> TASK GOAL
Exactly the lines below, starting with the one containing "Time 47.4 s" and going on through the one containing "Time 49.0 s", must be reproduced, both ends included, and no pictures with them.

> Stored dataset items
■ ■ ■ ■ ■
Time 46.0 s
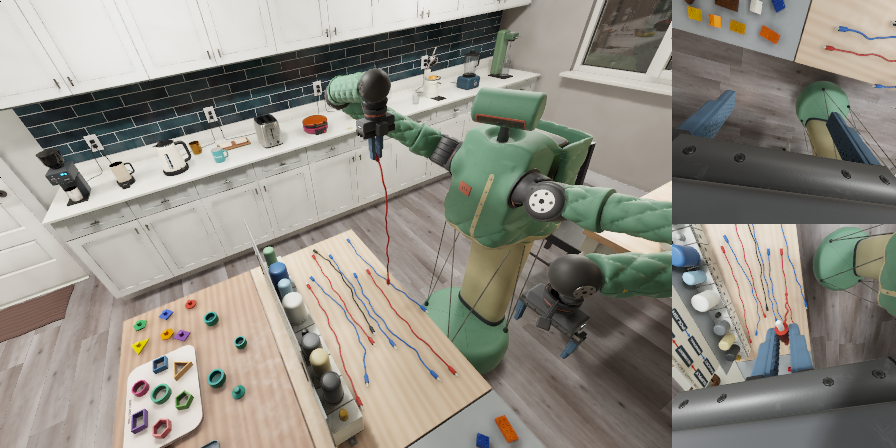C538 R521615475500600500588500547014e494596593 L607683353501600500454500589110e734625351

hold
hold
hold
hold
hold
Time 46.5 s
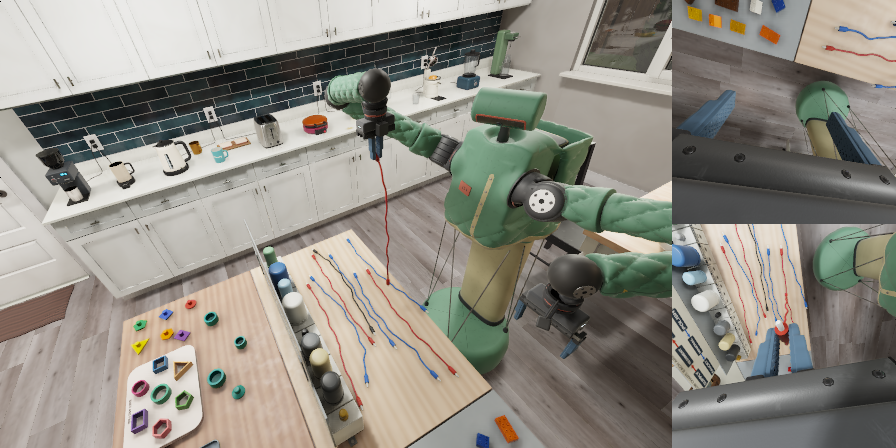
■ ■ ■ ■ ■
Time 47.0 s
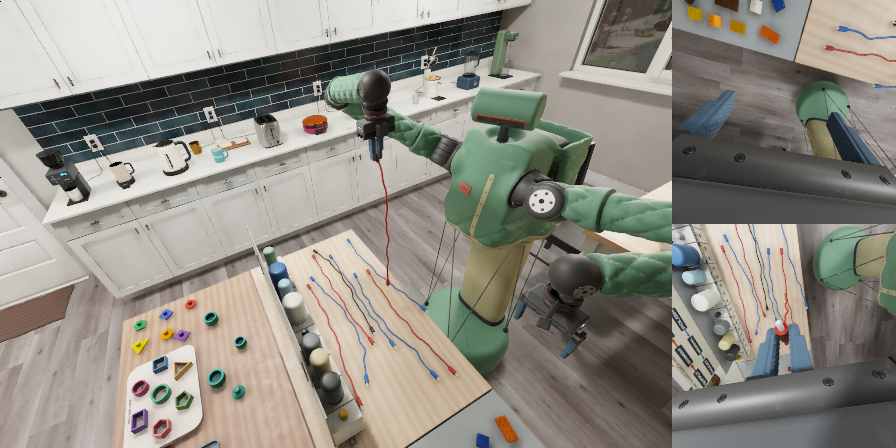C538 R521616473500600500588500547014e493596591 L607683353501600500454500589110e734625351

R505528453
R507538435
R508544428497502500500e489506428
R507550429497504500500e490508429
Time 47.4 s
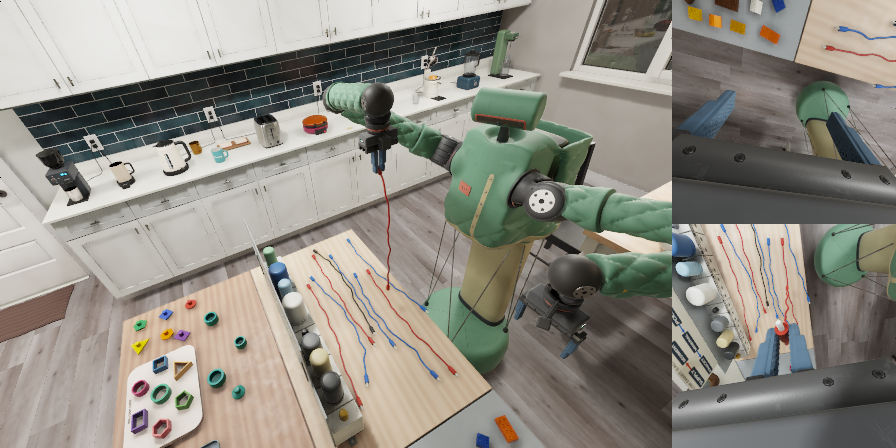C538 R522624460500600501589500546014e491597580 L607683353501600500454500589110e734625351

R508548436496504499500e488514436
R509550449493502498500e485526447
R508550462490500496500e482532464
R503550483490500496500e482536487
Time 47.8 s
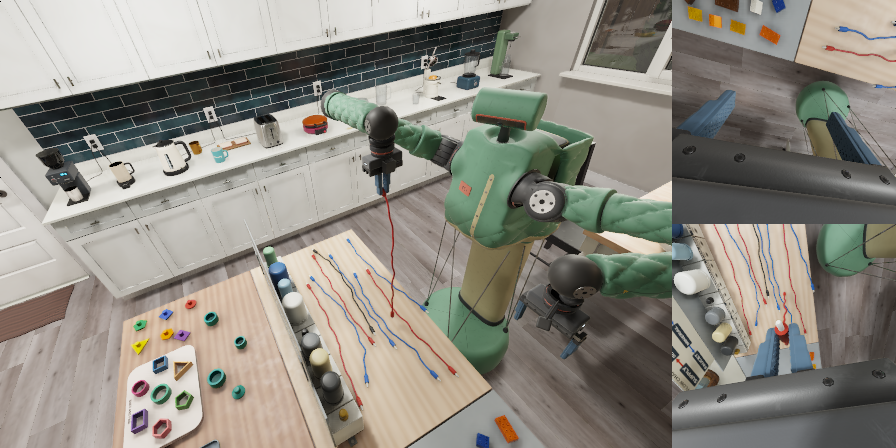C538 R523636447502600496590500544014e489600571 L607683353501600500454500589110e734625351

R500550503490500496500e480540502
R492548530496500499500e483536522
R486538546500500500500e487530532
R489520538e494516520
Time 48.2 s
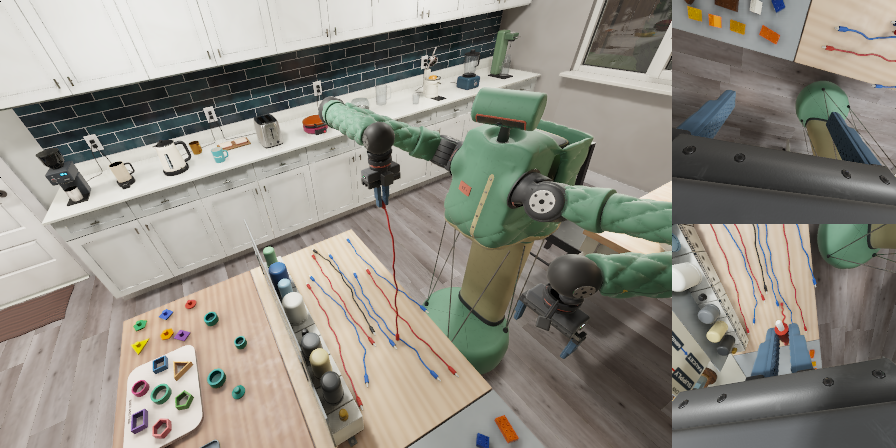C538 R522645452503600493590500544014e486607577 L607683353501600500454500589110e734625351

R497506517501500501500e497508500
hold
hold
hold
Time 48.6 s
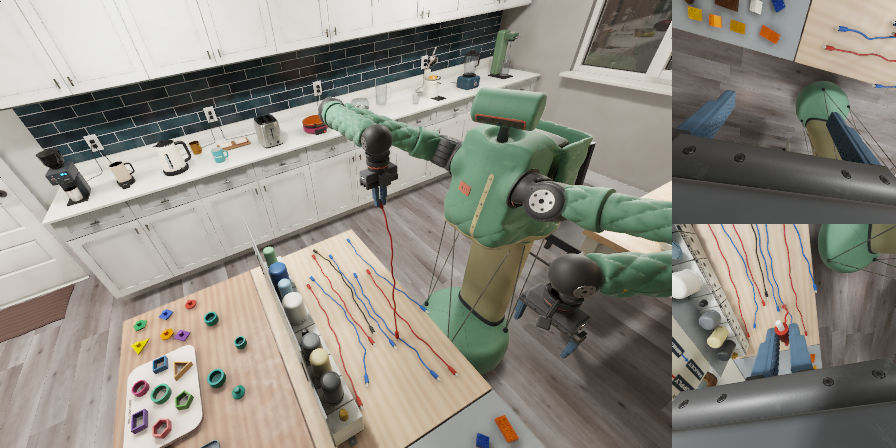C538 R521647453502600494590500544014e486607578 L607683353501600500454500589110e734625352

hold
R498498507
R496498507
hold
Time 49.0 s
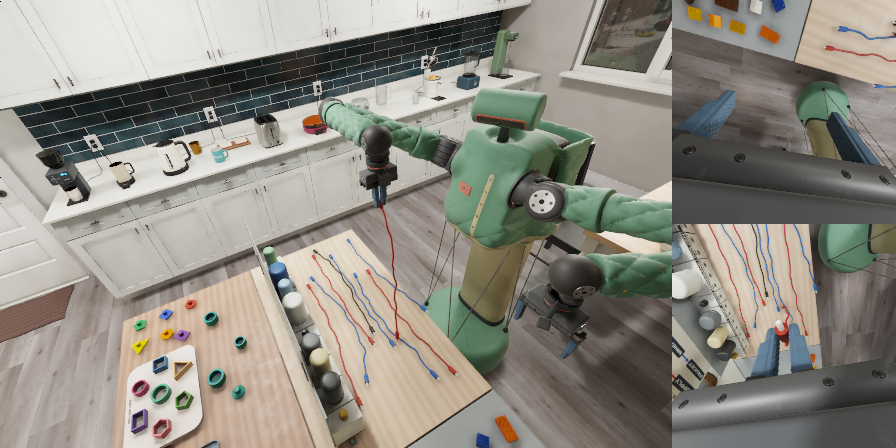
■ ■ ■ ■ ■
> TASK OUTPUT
Time 47.4 s
C538 R522624460500600501589500546014e491597580 L607683353501600500454500589110e734625351

R508548436496504499500e488514436
R509550449493502498500e485526447
R508550462490500496500e482532464
R503550483490500496500e482536487
Time 47.8 s
C538 R523636447502600496590500544014e489600571 L607683353501600500454500589110e734625351

R500550503490500496500e480540502
R492548530496500499500e483536522
R486538546500500500500e487530532
R489520538e494516520
Time 48.2 s
C538 R522645452503600493590500544014e486607577 L607683353501600500454500589110e734625351

R497506517501500501500e497508500
hold
hold
hold
Time 48.6 s
C538 R521647453502600494590500544014e486607578 L607683353501600500454500589110e734625352

hold
R498498507
R496498507
hold
Time 49.0 s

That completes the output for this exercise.